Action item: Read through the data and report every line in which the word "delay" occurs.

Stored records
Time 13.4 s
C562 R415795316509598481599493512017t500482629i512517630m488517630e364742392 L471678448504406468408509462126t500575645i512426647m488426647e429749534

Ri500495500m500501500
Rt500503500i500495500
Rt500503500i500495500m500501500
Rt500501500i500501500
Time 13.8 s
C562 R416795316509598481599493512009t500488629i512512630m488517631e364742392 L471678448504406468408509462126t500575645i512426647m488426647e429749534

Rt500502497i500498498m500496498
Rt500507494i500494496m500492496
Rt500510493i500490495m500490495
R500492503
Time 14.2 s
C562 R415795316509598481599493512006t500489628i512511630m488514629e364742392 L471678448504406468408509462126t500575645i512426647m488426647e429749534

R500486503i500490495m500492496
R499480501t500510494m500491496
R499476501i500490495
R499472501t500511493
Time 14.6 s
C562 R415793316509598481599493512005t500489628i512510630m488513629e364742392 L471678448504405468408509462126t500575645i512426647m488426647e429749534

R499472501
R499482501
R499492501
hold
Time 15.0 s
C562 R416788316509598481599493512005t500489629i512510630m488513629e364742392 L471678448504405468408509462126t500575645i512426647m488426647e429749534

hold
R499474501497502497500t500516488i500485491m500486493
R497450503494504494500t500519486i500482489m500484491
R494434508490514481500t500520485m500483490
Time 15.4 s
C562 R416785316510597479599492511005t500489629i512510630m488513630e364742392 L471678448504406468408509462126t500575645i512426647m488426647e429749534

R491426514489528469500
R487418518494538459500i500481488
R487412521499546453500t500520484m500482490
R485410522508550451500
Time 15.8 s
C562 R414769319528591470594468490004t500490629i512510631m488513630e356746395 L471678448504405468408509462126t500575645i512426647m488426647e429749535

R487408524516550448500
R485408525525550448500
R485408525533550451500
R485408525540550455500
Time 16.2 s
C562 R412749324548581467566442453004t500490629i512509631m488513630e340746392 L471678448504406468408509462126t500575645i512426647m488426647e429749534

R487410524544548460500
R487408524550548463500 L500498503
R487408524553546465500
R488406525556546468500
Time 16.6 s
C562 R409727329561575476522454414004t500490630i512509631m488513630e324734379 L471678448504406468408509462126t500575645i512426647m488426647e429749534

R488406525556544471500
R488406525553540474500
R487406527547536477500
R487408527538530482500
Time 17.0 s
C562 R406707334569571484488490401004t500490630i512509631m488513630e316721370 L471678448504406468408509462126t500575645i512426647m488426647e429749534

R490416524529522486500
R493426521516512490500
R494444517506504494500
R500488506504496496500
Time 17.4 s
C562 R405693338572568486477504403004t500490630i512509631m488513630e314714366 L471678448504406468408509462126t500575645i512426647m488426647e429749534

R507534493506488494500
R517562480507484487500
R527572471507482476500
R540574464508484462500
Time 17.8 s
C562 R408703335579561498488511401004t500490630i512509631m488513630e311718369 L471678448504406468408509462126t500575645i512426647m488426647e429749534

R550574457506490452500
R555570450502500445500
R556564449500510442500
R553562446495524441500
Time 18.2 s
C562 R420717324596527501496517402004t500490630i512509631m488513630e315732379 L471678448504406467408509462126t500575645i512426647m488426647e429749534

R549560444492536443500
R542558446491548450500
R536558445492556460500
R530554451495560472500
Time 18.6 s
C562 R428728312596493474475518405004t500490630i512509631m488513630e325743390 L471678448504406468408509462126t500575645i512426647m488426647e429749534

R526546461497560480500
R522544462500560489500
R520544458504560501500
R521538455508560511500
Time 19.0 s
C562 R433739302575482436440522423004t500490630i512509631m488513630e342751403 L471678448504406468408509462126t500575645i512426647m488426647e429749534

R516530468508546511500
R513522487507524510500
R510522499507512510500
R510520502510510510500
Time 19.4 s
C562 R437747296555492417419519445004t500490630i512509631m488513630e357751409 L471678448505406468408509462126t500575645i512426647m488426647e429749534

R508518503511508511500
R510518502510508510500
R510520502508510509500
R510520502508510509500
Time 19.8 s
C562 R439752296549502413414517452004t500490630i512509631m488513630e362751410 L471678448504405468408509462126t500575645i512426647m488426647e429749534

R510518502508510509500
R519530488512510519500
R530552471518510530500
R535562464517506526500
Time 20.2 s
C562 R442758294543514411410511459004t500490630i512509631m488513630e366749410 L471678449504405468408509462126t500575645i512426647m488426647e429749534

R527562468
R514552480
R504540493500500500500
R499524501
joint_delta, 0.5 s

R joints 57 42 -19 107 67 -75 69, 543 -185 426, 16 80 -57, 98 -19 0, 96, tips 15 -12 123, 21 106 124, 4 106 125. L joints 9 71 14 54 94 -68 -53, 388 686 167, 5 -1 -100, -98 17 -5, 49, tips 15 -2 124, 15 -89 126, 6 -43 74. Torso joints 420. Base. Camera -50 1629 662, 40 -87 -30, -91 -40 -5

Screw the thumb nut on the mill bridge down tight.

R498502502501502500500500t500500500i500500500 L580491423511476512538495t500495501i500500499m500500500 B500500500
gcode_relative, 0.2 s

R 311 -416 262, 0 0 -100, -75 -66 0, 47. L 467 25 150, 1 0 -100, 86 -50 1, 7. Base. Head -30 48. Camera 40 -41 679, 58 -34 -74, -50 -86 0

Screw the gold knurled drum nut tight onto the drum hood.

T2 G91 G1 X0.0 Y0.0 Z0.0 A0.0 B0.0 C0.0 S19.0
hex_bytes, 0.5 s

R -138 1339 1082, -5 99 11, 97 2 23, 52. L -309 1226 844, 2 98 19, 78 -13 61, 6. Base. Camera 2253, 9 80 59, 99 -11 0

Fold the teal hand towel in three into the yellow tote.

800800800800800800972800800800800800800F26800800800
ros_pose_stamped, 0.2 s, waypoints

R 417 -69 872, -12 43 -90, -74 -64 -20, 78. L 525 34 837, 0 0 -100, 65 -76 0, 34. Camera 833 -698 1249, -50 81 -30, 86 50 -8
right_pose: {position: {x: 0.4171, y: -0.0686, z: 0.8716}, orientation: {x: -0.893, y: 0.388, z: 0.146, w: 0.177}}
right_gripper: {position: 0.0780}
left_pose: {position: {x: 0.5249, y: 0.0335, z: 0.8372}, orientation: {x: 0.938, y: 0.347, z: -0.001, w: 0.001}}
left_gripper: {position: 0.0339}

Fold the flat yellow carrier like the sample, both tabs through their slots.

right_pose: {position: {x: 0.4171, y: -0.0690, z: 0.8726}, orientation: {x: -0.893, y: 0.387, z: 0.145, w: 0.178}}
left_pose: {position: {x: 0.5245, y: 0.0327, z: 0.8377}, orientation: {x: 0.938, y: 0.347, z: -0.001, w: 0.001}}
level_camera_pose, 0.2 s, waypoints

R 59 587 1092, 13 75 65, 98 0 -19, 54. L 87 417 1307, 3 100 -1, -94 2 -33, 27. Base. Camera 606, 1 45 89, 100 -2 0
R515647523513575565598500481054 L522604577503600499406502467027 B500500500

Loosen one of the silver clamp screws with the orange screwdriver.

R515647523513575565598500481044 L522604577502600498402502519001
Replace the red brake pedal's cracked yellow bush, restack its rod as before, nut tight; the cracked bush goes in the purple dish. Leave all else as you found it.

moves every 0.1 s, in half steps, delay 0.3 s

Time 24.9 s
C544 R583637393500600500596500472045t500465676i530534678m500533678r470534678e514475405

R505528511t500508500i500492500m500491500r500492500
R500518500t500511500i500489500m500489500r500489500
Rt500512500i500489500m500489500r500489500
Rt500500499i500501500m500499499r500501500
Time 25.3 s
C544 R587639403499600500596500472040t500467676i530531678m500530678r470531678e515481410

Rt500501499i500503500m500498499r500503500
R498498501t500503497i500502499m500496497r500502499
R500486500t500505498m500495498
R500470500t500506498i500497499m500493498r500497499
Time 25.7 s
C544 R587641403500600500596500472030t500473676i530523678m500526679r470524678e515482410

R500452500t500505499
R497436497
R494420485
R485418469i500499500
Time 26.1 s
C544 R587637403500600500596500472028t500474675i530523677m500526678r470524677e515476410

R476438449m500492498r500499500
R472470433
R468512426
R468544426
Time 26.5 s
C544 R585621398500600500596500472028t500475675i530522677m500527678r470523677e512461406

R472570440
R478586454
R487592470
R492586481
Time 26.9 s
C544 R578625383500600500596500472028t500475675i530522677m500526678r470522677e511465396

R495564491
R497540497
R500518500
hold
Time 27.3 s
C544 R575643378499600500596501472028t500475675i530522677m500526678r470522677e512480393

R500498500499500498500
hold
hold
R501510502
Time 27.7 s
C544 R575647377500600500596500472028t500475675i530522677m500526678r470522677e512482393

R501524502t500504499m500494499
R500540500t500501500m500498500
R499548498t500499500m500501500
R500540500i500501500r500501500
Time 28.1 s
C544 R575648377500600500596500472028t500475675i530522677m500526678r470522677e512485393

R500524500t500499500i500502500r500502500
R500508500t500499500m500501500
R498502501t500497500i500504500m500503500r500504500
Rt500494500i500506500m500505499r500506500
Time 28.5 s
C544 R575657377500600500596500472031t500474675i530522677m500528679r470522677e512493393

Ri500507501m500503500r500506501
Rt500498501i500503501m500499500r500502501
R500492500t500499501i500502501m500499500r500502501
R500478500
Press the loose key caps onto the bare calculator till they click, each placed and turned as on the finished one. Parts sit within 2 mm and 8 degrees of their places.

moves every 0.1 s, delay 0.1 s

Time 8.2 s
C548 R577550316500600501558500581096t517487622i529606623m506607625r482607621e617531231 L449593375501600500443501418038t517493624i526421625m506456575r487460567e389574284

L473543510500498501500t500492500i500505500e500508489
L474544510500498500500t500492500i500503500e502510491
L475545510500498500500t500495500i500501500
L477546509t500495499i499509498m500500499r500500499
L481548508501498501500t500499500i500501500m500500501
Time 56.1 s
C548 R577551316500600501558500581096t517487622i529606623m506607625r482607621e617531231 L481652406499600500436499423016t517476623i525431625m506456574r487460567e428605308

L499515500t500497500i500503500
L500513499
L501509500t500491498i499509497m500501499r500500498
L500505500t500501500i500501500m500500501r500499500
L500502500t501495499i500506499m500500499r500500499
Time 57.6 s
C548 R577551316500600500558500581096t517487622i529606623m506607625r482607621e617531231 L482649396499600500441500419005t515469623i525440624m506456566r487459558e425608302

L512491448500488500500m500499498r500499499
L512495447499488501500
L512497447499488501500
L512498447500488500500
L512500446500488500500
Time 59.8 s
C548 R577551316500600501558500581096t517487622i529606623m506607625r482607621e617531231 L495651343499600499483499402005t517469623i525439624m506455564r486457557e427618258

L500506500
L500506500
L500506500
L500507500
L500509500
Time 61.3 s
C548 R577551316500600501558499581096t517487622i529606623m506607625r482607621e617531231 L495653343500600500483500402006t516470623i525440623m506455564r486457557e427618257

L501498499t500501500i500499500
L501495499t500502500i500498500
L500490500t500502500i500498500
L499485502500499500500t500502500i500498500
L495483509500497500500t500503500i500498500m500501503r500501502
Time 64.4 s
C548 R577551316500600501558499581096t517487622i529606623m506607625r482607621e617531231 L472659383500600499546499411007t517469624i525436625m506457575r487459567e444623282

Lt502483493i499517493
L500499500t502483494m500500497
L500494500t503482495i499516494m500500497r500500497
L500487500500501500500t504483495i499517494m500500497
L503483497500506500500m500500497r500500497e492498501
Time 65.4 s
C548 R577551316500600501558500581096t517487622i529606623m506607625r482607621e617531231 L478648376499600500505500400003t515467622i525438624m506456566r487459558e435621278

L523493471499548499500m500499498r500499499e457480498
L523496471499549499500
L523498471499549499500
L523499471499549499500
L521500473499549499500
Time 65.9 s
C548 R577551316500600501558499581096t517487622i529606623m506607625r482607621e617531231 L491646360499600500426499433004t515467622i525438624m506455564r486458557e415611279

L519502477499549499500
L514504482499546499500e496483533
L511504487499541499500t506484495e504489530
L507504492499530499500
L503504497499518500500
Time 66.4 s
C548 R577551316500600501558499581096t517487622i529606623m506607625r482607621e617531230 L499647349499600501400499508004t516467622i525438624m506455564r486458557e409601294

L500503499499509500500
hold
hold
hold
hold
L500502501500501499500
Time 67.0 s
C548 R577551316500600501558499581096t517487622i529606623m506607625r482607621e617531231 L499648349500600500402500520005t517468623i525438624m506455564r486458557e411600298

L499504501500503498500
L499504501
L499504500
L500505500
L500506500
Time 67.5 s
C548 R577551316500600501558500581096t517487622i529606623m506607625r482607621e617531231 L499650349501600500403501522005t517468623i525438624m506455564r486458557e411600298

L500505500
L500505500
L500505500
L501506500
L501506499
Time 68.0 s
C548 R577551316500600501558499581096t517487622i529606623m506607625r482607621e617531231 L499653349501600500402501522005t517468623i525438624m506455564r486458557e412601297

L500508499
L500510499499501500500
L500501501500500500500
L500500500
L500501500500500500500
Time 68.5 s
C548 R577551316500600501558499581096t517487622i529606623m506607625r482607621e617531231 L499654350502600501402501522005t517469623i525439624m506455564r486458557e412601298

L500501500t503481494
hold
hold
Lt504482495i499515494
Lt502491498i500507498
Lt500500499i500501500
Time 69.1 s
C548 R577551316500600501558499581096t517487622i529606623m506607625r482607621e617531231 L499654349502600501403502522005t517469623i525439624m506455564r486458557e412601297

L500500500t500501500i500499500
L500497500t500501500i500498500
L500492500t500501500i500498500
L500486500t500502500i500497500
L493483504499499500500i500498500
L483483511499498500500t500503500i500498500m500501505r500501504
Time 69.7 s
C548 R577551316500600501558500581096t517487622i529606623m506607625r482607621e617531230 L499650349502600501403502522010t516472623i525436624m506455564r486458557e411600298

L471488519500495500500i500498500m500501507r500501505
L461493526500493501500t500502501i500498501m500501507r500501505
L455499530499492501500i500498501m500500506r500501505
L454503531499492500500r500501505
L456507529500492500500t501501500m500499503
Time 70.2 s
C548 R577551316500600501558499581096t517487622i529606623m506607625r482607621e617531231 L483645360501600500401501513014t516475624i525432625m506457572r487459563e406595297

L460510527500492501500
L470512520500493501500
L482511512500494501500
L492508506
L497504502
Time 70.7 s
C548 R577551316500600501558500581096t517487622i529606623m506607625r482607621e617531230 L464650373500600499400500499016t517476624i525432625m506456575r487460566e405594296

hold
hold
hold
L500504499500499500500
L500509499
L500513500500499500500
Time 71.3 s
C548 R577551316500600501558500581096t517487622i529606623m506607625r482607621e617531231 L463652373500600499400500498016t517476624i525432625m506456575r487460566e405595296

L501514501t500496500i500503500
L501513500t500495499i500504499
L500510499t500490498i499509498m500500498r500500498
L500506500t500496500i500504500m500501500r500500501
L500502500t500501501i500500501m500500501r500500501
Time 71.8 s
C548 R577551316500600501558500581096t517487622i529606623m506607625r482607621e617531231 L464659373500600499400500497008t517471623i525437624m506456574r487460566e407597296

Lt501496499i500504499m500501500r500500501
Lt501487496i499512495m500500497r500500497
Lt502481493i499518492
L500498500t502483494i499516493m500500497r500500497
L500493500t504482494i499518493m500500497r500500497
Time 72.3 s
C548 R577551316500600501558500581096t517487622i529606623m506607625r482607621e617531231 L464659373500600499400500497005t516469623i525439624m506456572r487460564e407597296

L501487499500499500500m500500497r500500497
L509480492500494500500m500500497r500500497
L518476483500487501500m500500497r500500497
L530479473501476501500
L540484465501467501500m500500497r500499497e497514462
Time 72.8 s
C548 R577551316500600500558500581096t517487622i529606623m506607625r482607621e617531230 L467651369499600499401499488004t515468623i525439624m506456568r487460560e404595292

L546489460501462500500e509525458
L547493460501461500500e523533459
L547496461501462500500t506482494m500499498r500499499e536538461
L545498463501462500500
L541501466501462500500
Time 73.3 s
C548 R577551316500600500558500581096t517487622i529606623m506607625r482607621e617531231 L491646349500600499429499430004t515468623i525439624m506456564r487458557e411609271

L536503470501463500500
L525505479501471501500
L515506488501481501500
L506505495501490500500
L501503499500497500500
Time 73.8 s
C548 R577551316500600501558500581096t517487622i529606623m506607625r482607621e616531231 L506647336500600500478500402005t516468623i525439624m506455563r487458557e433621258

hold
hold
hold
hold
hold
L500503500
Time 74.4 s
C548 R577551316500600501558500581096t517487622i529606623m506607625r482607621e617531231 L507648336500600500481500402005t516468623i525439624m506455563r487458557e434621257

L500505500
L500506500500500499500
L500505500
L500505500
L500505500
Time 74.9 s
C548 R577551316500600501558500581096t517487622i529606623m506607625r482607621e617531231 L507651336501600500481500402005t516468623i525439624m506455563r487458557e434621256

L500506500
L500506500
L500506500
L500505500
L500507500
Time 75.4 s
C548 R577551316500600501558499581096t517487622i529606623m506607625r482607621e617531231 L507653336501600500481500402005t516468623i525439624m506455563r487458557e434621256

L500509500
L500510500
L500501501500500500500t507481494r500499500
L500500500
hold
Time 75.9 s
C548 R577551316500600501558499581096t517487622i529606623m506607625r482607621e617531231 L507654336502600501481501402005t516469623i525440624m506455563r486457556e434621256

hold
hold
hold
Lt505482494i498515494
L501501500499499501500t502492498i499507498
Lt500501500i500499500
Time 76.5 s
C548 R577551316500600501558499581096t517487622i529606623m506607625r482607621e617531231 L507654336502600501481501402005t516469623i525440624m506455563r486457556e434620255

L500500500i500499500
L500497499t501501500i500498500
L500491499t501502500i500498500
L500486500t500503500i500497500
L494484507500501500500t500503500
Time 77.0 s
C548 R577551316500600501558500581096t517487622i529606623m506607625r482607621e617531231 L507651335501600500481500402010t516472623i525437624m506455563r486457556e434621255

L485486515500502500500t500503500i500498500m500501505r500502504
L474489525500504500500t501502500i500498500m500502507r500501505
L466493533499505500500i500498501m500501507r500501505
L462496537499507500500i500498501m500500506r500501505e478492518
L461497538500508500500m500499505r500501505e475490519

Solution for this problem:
moves every 0.1 s, in half steps, delay 0.3 s
moves every 0.1 s, delay 0.1 s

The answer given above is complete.